On May 14, 2012, DigitalTown Limited (“DTL”) was incorporated under Chapter 32 of the Laws of Hong Kong. DTL is 100% owned by TSN.



16







On May 3, 2012, DigitalTown created a new, wholly-owned subsidiary, The School Network, Inc. (“TSN”), under the laws of the State of Nevada.


On April 4, 2012, the Company executed a Domain Sale Agreement under which it agreed to sell one of the domain names the Company then owned. The Company received $175,000 cash in consideration of the transfer of the domain name.


RESULTS OF OPERATIONS


THREE MONTHS ENDED NOVEMBER 30, 2014 AND 2013


During the three months ended November 30, 2014, the Company recorded revenues of $618 and cost of revenues of $42,536 for a negative gross profit of $(41,918) compared to revenues of $451 and cost of revenues of $71,991 for a negative gross profit of $(71,540), for the same period in 2013.  For the three months ended November 30, 2014, revenue mainly consisted of commissions generated from advertising on our websites of $333 and domain name lease revenue of $285.  The domain name lease revenue consisted of 19 domain names leased in November 2014 at $15 per month per domain name. Future lease revenue for these 19 domain names for the remaining 59 months of the lease term would equal $16,815 before an allowance for early cancelations and other related administrative fees. For the comparable period, revenue mainly consisted of commissions generated from advertising on our websites of $451.  Cost of revenue consisted of amortization of prepaid annual domain name renewal fees of $42,529 for 2014 compared to $50,092 for 2013, server/bandwidth expense of $7 for 2014 and $10 for 2013, and amortization of website development fees of $0 for 2014 and $21,888 for 2013.
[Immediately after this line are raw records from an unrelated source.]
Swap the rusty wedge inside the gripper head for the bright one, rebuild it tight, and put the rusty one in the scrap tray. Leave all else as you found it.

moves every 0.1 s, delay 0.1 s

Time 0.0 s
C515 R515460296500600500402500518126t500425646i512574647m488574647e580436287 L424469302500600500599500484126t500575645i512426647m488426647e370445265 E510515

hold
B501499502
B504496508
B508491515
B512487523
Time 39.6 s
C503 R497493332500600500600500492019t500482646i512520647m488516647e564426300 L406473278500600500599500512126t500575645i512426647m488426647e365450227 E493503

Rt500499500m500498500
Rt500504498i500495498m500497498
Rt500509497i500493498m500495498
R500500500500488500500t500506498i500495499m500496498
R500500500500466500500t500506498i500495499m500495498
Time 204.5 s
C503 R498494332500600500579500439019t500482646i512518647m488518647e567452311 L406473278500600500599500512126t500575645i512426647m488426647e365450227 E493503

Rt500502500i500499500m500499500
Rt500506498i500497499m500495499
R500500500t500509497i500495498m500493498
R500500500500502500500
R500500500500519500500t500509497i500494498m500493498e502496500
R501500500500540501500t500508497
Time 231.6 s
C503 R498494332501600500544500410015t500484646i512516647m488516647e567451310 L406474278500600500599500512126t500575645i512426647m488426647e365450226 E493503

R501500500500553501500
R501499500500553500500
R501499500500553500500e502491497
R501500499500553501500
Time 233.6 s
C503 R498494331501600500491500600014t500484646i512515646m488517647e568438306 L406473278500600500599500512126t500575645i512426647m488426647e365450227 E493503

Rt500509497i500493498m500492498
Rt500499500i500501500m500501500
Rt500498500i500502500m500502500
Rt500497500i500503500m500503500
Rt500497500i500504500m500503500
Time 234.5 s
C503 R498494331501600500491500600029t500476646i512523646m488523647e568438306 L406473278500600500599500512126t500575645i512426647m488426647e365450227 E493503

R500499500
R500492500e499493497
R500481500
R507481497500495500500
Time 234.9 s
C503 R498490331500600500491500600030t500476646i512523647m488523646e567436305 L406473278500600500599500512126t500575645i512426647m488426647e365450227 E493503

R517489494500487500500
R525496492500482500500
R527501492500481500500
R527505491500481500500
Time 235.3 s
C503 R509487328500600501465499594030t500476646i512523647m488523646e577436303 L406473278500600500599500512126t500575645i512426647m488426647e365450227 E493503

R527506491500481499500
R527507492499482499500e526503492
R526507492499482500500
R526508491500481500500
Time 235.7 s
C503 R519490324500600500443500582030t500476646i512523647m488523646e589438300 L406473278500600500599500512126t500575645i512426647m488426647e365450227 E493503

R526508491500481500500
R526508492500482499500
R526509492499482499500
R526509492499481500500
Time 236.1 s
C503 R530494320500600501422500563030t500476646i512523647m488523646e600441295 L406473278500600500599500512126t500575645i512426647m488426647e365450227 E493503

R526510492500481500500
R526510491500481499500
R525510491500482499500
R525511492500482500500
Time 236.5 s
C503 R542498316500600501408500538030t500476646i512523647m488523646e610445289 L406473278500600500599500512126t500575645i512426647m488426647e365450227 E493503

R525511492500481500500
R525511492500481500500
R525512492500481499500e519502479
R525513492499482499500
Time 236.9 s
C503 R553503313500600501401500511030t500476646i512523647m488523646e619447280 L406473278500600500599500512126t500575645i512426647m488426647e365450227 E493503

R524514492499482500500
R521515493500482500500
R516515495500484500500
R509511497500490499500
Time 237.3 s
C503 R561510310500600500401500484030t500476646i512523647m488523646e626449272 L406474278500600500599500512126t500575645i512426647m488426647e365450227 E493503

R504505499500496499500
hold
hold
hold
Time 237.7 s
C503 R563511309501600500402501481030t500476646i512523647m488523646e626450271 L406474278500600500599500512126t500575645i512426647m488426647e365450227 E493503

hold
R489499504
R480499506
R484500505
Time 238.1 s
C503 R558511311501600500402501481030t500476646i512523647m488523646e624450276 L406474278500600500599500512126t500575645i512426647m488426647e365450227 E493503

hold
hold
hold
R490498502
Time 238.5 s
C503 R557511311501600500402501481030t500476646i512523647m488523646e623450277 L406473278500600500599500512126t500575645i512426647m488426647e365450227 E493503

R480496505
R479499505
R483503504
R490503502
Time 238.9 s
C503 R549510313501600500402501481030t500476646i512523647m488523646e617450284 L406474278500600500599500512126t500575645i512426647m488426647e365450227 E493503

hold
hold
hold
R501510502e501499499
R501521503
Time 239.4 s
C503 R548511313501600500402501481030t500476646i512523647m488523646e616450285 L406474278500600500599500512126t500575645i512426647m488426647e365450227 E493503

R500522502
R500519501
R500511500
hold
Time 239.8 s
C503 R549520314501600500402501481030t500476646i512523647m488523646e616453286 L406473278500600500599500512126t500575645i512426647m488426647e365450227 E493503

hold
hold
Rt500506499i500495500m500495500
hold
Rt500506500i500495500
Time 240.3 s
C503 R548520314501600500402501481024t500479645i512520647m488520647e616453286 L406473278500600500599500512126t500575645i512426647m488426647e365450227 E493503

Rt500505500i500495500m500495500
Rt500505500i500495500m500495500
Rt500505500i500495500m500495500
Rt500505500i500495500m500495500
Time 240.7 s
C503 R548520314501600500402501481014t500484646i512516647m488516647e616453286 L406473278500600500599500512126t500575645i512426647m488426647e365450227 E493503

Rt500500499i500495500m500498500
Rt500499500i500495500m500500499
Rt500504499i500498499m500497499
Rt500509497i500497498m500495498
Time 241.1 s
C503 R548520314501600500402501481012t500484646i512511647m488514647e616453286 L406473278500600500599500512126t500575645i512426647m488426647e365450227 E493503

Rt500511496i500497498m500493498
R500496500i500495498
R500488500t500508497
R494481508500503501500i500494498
Selling, general and administrative expenses for the most current three months increased by $82,405 to $41,144 compared to a year ago.  Stock compensation expense, included in selling, general and administration expenses, was $(41,125) for the three months ended November 30, 2014, compared to $(190,368) for the three months ended November 30, 2013, an increase of $149,243, compared to a year ago.  Excluding non-cash stock compensation expense for the two comparable periods, selling, general, and administrative expenses were $82,269 for the three months ended November 30, 2014, compared to $149,107 for the three months ended November 30, 2013.  The decrease of $66,838 was primarily due to a decrease in payroll expense of $50,760 partially offset by an $11,313 increase in professional fees.  The Company’s overall net loss for the current three months increased by $48,575 to $84,513.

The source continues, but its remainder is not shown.